We end up bringing three  female goats home.  And even with Melissa's 8ft truck bed, she proceeds to lay out a tarp on the back seat to bring them home.  We all think she's a little touched.  We start our journey home.  I make her stop along 422 because I have to pee so bad.  Well, the goats knew it was a pee break and started peeing all over the back seat.  Jen is screaming "Oh my God, Oh my God, how gross".  Well, a goat can't pee with out dropping some pellets too.  Jen screams louder.  I'm glad I'm done peeing or I would've peed my pants laughing.  We need to stop at Tractor Supply and get some supplies. So we leave them in the truck while we shop. We're hungry, so we go into Pizza Hut and order pizza.  Remember,  I am still in my hot pink rubber boots and we all wreak of Goat and god knows what else.  With that being said, I still think we were overdressed for the general Kittanning population.
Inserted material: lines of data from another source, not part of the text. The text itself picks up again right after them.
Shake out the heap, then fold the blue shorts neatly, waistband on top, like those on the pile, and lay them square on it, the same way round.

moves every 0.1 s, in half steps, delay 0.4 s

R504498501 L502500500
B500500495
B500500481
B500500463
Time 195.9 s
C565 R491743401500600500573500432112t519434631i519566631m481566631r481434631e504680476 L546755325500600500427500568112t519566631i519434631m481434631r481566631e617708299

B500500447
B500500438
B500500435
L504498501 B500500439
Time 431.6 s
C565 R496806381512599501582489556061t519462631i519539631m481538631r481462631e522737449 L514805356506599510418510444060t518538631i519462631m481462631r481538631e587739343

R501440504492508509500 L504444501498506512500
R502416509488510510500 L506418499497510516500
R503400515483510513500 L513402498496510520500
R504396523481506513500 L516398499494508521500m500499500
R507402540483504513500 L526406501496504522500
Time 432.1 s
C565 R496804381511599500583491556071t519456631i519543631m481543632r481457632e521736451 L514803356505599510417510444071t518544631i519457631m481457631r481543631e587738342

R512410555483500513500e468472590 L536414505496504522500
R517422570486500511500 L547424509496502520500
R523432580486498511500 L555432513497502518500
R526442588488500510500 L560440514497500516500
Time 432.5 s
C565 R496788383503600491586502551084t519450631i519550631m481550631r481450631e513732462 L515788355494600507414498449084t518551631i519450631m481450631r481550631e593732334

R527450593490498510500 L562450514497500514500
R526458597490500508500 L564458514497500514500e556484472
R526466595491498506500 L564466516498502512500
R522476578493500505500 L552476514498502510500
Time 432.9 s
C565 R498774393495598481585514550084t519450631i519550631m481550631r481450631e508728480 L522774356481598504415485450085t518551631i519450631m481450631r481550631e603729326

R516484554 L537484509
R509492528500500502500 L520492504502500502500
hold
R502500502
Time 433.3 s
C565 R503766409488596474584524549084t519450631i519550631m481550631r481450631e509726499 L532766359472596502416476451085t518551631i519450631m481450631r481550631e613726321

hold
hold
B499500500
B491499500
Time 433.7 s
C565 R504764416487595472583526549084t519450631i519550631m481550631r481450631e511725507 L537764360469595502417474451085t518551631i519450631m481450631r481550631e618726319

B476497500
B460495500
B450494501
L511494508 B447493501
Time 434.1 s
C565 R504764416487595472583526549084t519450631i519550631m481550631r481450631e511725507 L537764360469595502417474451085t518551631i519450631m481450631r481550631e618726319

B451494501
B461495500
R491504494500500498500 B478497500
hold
We arrive home.  I carry one goat into the barn. Jen grabs another crying and screaming because they are covered in pee and turds.  Her goat senses her anxiety and decides to buck and kick.  She keeps hold of it and throws it in the barn.  The third is still in the truck bawling.  Well, the two immediately crawl under the gate and start running through the field.  I chase after them.  I'm screaming "they're running away" as I'm chasing them through the pitch dark.  Melissa starts running her pregnant butt up to the house screaming for the men to come and help. They are less then thrilled.  I herd them back towards the barn and one runs toward Jen.  She surprises us all by diving at the goat, face planting in cow manure, as the goat jumps over her and runs away.  Now she is less then thrilled.  We eventually capture all three and decide to lock them in the garage for the night until we can close in the barn better.

We all were so proud of Jen, the non-farmer.  So next month we are taking her back to the goat farmer because she has decided she wants a pig.